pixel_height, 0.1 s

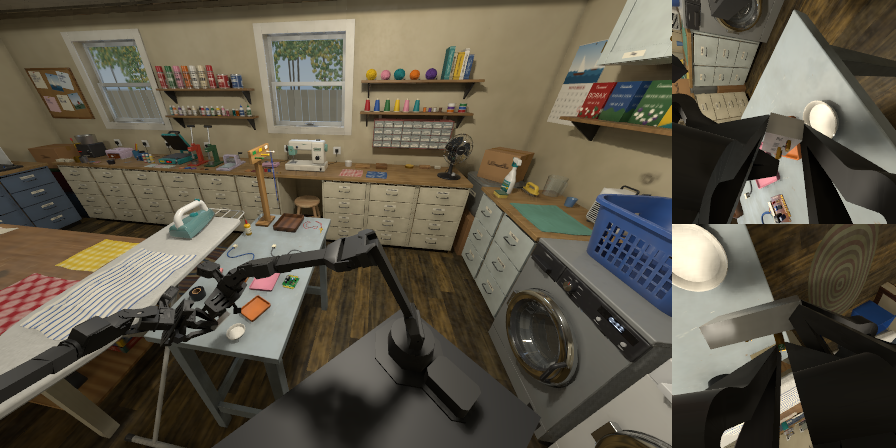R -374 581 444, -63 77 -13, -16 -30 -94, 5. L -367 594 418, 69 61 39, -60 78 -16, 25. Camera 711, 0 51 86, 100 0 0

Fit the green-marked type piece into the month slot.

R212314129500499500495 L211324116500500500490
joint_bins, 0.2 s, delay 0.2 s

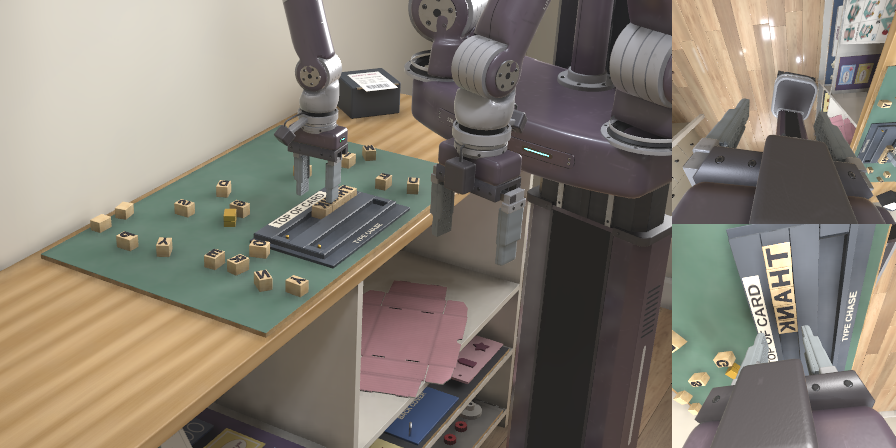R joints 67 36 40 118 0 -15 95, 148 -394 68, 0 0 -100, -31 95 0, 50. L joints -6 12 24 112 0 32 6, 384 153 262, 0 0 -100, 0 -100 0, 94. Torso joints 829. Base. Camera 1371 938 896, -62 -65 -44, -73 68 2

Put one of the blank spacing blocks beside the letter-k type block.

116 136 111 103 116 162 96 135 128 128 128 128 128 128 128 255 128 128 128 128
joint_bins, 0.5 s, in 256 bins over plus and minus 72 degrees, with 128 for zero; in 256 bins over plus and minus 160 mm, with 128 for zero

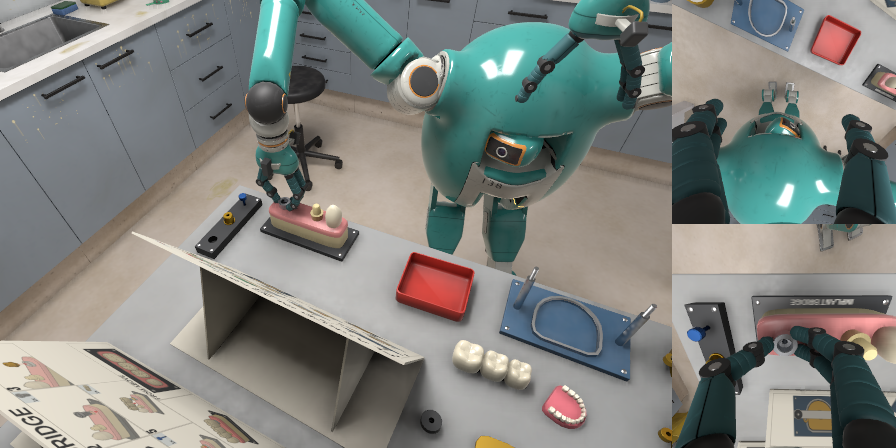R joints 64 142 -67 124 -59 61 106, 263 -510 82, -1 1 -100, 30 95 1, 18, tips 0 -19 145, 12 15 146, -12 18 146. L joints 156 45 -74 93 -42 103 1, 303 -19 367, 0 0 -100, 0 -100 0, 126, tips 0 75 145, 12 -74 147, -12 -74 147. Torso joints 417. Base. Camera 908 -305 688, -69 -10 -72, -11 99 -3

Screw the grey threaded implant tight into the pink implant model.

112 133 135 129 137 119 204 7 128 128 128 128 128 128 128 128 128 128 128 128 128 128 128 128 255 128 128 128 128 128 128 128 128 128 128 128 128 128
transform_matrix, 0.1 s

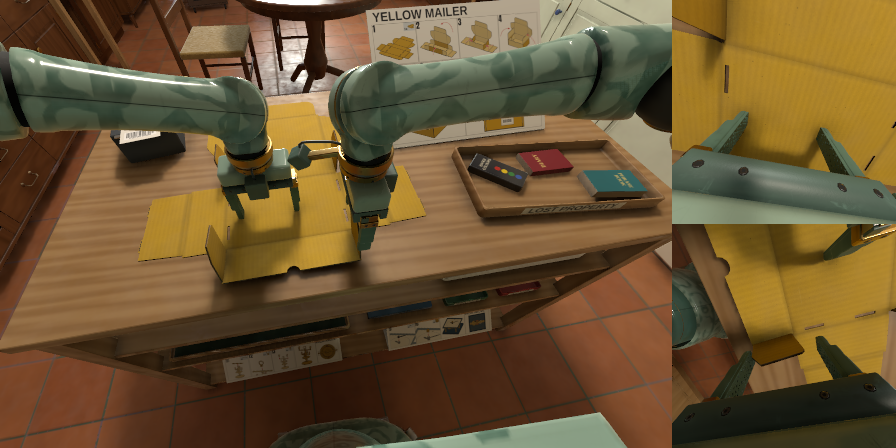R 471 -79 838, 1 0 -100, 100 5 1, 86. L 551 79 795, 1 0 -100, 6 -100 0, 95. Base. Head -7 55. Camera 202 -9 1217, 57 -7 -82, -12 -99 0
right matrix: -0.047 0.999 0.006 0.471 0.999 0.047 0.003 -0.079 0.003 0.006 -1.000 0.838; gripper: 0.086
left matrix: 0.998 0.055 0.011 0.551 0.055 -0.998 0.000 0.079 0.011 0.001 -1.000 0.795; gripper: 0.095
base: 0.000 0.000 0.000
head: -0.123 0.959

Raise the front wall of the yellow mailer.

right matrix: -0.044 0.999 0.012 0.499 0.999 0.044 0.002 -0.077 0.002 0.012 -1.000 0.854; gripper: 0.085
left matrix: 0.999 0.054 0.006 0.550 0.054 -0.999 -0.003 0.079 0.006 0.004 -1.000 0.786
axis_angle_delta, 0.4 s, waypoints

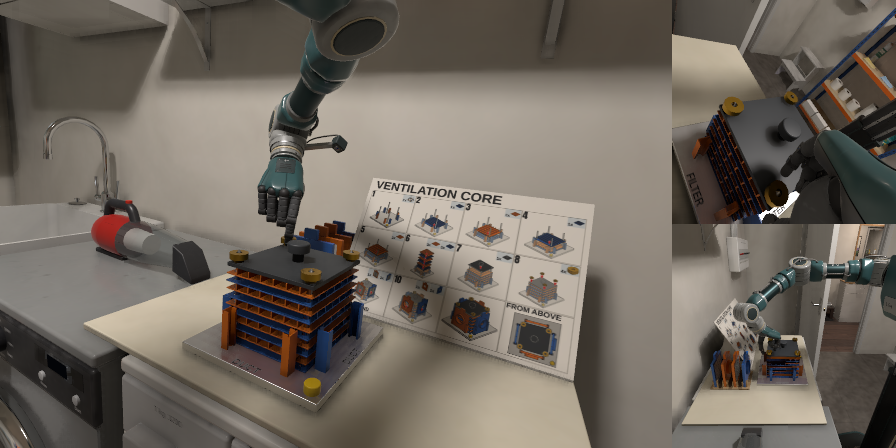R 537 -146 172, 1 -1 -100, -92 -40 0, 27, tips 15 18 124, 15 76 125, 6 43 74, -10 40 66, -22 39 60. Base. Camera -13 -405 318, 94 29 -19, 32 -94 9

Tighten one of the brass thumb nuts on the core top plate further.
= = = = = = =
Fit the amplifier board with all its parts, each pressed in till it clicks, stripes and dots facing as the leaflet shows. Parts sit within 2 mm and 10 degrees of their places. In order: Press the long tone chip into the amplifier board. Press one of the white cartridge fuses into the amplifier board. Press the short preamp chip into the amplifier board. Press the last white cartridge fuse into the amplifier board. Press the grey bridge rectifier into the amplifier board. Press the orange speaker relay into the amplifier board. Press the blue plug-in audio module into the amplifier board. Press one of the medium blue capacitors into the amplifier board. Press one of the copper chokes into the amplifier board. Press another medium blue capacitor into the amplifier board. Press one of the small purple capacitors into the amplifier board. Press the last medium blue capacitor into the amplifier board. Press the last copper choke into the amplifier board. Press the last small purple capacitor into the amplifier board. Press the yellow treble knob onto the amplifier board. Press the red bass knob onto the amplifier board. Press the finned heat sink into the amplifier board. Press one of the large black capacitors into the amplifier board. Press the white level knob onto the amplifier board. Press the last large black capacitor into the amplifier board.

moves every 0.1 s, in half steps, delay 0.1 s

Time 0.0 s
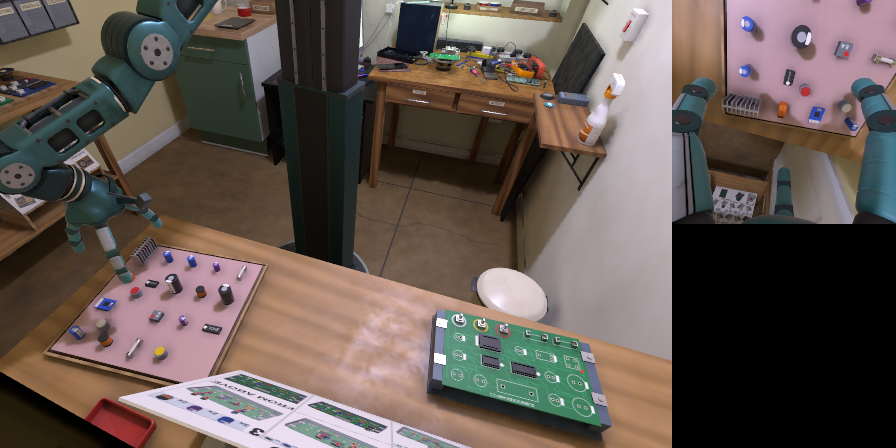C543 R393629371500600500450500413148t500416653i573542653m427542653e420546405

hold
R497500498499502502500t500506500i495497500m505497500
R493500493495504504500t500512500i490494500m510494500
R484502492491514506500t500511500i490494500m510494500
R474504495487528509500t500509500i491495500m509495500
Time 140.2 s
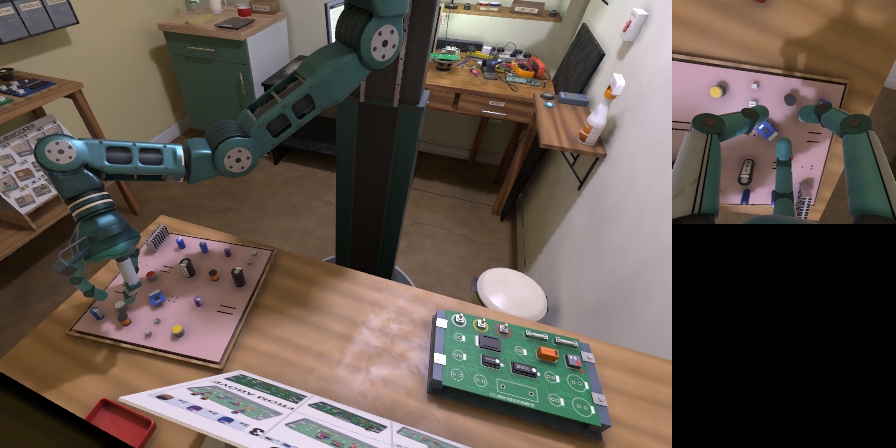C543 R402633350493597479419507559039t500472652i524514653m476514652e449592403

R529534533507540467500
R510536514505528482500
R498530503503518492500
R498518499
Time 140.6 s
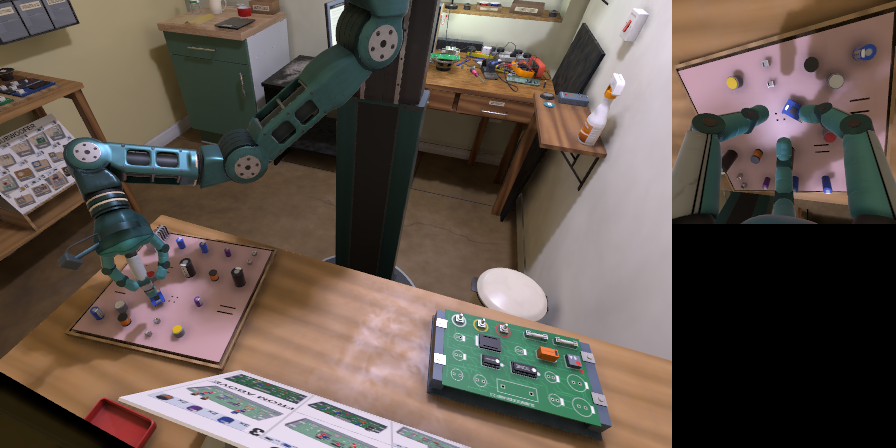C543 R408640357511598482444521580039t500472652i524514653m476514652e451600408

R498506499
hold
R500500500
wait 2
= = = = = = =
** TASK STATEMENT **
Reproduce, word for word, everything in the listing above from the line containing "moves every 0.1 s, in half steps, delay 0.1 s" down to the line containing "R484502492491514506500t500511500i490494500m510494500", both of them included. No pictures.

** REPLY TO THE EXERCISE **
moves every 0.1 s, in half steps, delay 0.1 s

Time 0.0 s
C543 R393629371500600500450500413148t500416653i573542653m427542653e420546405

hold
R497500498499502502500t500506500i495497500m505497500
R493500493495504504500t500512500i490494500m510494500
R484502492491514506500t500511500i490494500m510494500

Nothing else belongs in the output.